VelocityAutoCorrelations.py

# Mantid Repository : https://github.com/mantidproject/mantid
#
# Copyright © 2018 ISIS Rutherford Appleton Laboratory UKRI,
#   NScD Oak Ridge National Laboratory, European Spallation Source,
#   Institut Laue - Langevin & CSNS, Institute of High Energy Physics, CAS
# SPDX - License - Identifier: GPL - 3.0 +
# pylint: disable=too-many-branches,too-many-locals, invalid-name
from mantid.simpleapi import *
from mantid.kernel import *
from mantid.api import *

from scipy.io import netcdf
import numpy as np
import re
import time


class VelocityAutoCorrelations(PythonAlgorithm):

    def category(self):
        return "Simulation"

    def summary(self):
        return ("Imports trajectory data from an nMoldyn-generated .nc file and calculates velocity auto-correlations."
                "Analogous in some respects to the algorithm found in nMoldyn. Timestep must be specified in femtoseconds.")

    def PyInit(self):
        self.declareProperty(FileProperty('InputFile','',action=FileAction.Load),doc="Input .nc file with an MMTK trajectory")
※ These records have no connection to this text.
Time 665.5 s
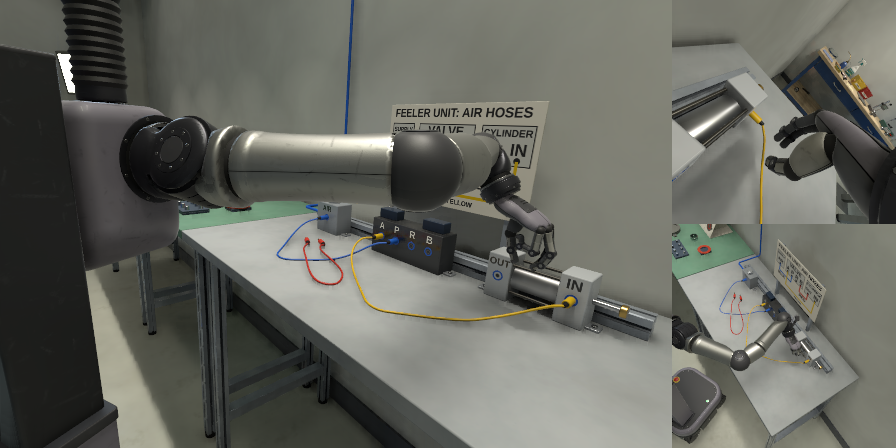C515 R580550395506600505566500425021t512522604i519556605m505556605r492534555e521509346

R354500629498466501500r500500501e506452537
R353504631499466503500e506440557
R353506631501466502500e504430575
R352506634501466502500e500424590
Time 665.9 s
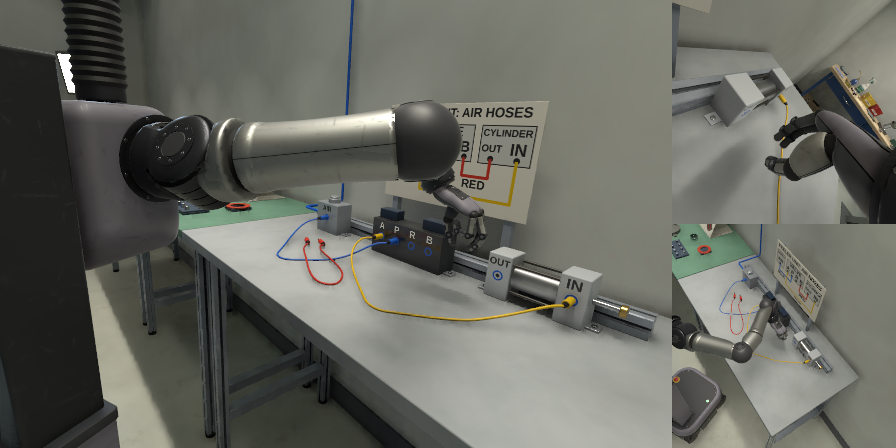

        self.declareProperty("Timestep", "1.0", direction=Direction.Input,
                             doc="Specify the timestep between trajectory points in the simulation in fs")

        self.declareProperty(WorkspaceProperty('OutputWorkspace','',direction=Direction.Output),doc="Output workspace name")

    def PyExec(self):

        # Get file path
        file_name=self.getPropertyValue("InputFile")

        # Load trajectory file
        trajectory=netcdf.netcdf_file(file_name,mode="r")

        logger.information("Loading particle id's and coordinate array...")
        start_time=time.time()

        # netcdf object containing the particle id numbers
        description=(trajectory.variables["description"])[:]
        # Convert description object to string via for loop. The original object has strange formatting
        particleID = ''
        for i in description:
            particleID += i.decode('UTF-8')

        # Extract particle id's from string using regular expressions
        p_atoms=re.findall(r"A\('[a-z]+\d+',\d+", particleID)

        # Many-to-one structures. Identify the set of atomic species present (list structure 'elements') in the
        # simulation and repackage particles into a dictionary 'particles_to_species' with structure id number -> species
        atoms_to_species={}
        species_to_atoms={}
        elements=[]

        # Populate the particles_to_species dictionary and the elements list
        for j in p_atoms:
            key=re.findall(r"',\d+",j)[0]
            key=int(re.findall(r"\d+",key)[0])
            element=re.findall(r"[a-z]+",j)[0]
            if element not in elements:
                elements.append(str(element))
            atoms_to_species[key]=str(element)

        # Initialise lists in the species_to_particles dictionary
        for j in elements:
            species_to_atoms[j]=[]

        # Populate the species_to_particles dictionary
        for j in p_atoms:
            key=re.findall(r"',\d+",j)[0]
            key=int(re.findall(r"\d+",key)[0])
            element=re.findall(r"[a-z]+",j)[0]
            species_to_atoms[element].append(key)

        # Coordinate array. Shape: timesteps x (# of particles) x (# of spatial dimensions)
        configuration=trajectory.variables["configuration"]

        # Extract useful simulation parameters
        # Number of species present in the simulation
        n_species=len(elements)
        # Number of particles present in the simulation
        n_particles=len(atoms_to_species)
        # Number of timesteps in the simulation
        n_timesteps=int(configuration.shape[0])
        # Number of spatial dimensions
        n_dimensions=int(configuration.shape[2])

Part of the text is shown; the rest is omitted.